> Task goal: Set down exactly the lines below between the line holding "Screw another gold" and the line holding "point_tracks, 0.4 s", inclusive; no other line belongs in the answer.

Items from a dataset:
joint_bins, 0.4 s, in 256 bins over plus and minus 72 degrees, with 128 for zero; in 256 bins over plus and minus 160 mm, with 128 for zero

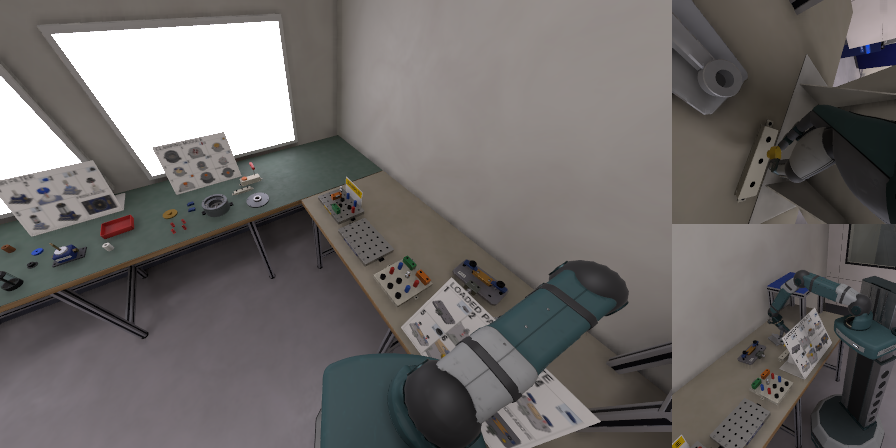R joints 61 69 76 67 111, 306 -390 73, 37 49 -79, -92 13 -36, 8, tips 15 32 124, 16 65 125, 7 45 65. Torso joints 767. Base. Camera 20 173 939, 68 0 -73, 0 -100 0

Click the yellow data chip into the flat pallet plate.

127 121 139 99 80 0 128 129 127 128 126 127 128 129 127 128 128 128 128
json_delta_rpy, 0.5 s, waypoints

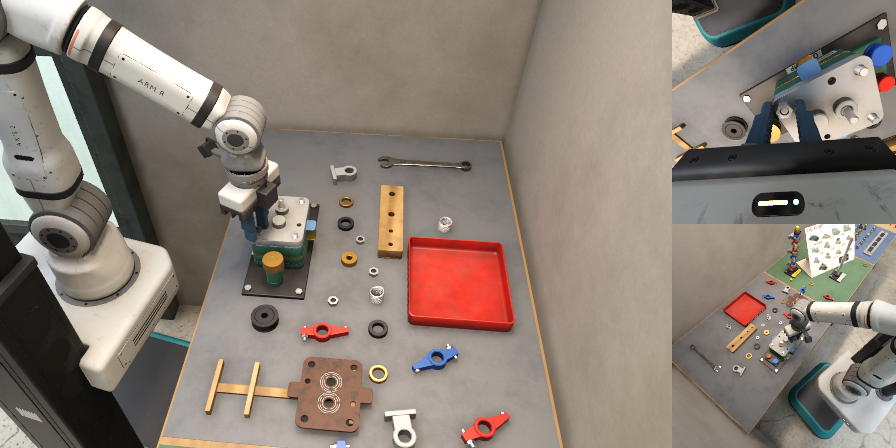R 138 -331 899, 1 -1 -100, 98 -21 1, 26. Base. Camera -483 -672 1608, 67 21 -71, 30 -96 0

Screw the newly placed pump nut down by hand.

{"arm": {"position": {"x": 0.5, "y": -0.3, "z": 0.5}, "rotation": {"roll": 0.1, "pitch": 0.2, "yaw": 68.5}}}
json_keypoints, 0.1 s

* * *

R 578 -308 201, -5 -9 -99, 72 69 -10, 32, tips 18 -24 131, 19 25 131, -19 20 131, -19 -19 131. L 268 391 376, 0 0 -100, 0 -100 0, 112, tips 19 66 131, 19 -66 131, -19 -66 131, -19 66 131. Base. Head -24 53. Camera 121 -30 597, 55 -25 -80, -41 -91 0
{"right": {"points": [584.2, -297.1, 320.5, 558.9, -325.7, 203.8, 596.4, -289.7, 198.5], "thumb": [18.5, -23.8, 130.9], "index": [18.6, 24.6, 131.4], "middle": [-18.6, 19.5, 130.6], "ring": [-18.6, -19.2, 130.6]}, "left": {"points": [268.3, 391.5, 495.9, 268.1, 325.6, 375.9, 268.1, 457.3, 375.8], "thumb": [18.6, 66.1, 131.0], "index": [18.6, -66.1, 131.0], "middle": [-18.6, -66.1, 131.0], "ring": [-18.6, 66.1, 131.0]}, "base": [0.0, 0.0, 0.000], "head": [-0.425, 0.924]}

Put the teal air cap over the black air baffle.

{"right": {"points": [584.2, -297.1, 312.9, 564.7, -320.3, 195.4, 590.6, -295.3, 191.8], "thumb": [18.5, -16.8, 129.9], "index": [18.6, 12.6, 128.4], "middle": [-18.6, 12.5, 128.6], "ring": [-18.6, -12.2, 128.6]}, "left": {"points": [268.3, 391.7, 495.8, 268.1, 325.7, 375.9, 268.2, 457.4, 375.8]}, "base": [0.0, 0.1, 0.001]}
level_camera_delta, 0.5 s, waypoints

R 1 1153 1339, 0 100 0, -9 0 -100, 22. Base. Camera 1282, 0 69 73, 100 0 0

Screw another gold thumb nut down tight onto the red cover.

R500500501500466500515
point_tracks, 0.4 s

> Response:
Screw another gold thumb nut down tight onto the red cover.

R500500501500466500515
point_tracks, 0.4 s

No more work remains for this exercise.